A few years ago a Facebook-friend was one of 126 000 people who shared an article entitled Godly Men Prefer Debt-Free Virgins Without Tattoos. The author, Lori Alexander, writes from a conservative Christian perspective and a comment on the shared post describes her as a “hot mess” – and yes, I can see why the whole concept is messy from the point of view of modern Western society. This article caused a stir (over 90 000 comments on the Facebook post) and for many reasons I still think about it today.
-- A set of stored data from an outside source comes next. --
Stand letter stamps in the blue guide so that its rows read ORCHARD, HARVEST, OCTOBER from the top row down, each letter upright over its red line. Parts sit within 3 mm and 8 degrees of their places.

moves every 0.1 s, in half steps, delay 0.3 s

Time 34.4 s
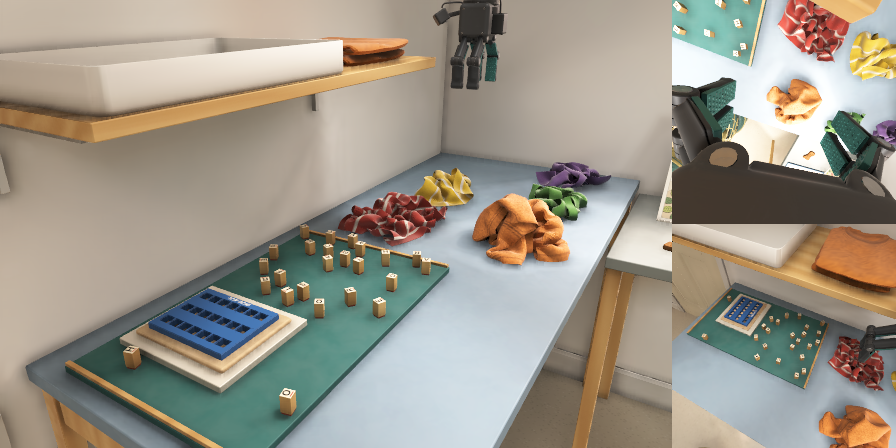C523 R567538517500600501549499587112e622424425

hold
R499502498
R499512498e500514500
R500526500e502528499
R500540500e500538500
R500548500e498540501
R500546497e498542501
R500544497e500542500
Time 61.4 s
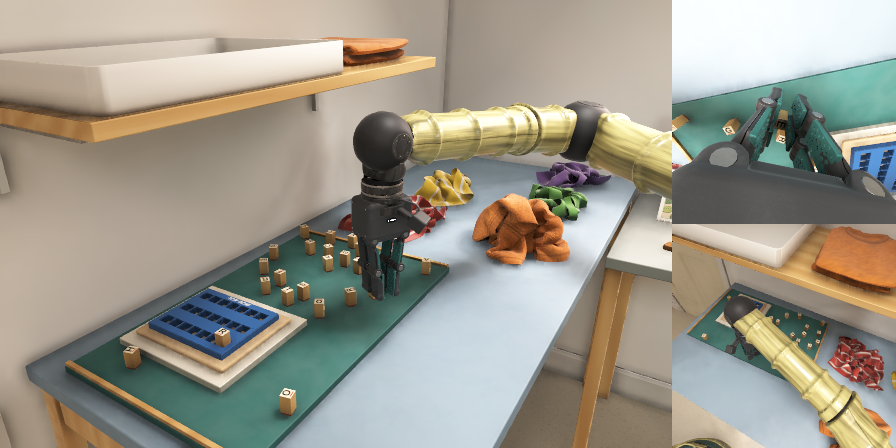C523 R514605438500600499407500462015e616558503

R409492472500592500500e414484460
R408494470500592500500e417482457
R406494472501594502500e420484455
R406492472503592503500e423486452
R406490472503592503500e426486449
The backlash from this article came from within and from outside the Christian community. Certain aspects were very disturbing insofar as it suggests that women should not continue with further education in order to remain debt-free – it’s true that debt is not idea, but this seems extreme. Other points made by Alexander, however, do find resonance within the Muslim community.
In addition to having no tattoos and being debt free, Alexander quotes one of her readers who say that the most desirable women are those who:
- have not been in previous relationships
- live at home
- do not give into their desires based on “what if’s”
While Lori Alexander knows that even within the conservative Christian community this kind of woman is rare – the Muslim community does not. Prospective partners and their families have clung on to a notion that these men/women are available in abundance. The statistics suggest otherwise and we are in major denial.
We have to start re-centering what we value and what we prioritize. It goes both ways – for men and for women, but as always, women are disproportionately affected.
If you are currently seek a spouse who has abstained from pre-marital sex, does not consume alcohol and does not occasionally smoke weed – you know as well as I do, that this is not that easy to find. At first blush, it may seem that there are plenty of young Muslims who fit into this category – duh. But upon further probing you will quickly realize that this is hardly the case. Gone are the days where it was only the outliers, exceptions and “naughty ones” who engaged in this unholy trinity. The reality is that these vices are latent but prevalent amongst those who identify as practicing – they attend jumua prayers, they fast, they pray, they wear hijab, they live otherwise very “good Muslim” lives.
If we have certain values we do not wish to compromise on, we must be aware that we will have to compromise in some other way. I know this sounds obvious, but what it means is that when it comes to marriage, our options are not endless. He may not be a knockout, she may not be the most beautiful, he may not earn the most money, and she may not come from a “good” family.
I wish things were different, but they are not.
It’s all about priorities. If your priorities include someone who is a debt-free virgin without tattoos, then so be it. But always keep in mind that it is unlikely that you will get everything that you want. Therefore, be at least open to the idea that the other qualities, features and characteristics that appear lower down on your list of priorities may not be present. This will save you many unrealistic expectations and will help you decide what exactly it is that you want in a potential spouse. And after all, knowing what you want is never a bad thing. It is foolish to think you can marry someone who drinks alcohol and have children who do not. Similarly, you cannot command your children to pray if your spouse does not.